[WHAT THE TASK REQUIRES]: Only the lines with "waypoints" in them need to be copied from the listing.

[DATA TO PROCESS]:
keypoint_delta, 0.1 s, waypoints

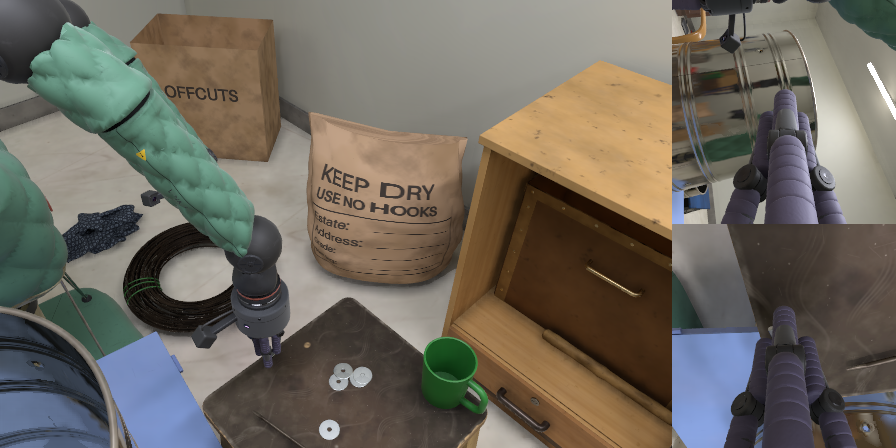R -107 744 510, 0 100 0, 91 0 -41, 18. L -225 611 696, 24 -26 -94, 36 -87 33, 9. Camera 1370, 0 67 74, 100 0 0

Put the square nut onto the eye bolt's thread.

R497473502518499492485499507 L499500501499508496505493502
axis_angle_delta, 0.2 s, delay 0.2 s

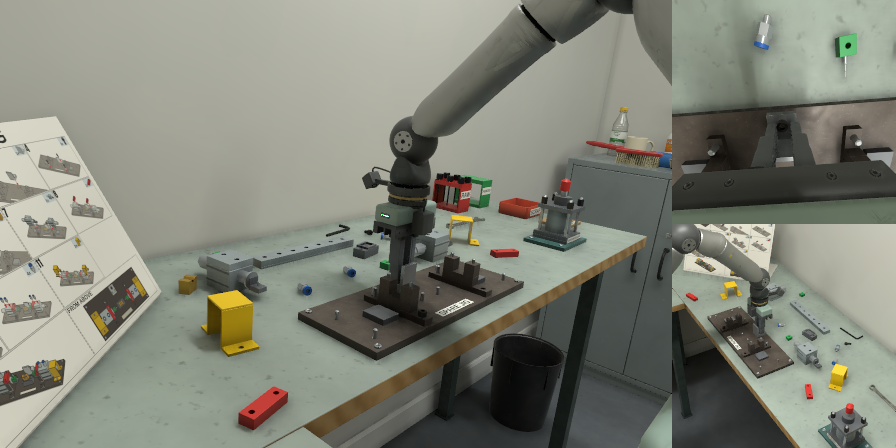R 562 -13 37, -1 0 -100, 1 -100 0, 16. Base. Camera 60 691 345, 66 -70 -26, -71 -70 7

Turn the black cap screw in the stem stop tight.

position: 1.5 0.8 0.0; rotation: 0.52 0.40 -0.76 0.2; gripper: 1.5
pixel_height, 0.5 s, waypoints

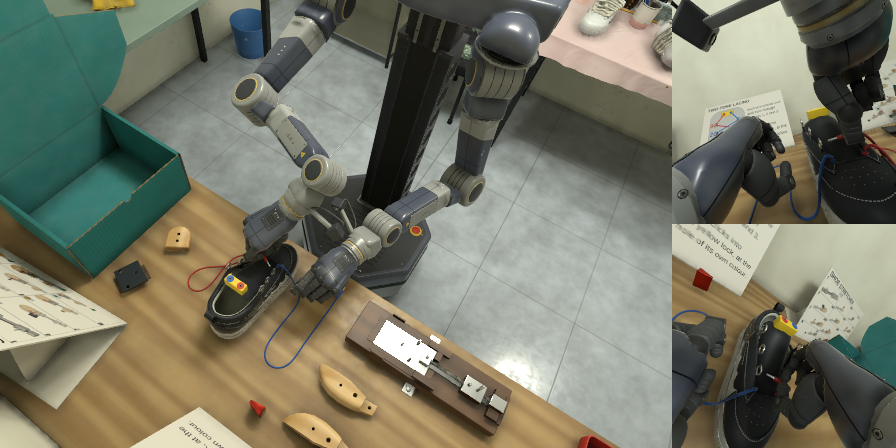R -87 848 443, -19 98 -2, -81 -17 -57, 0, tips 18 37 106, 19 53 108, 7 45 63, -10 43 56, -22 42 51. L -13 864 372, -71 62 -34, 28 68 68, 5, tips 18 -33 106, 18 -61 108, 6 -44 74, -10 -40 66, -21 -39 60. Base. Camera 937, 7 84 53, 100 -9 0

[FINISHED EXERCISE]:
keypoint_delta, 0.1 s, waypoints
pixel_height, 0.5 s, waypoints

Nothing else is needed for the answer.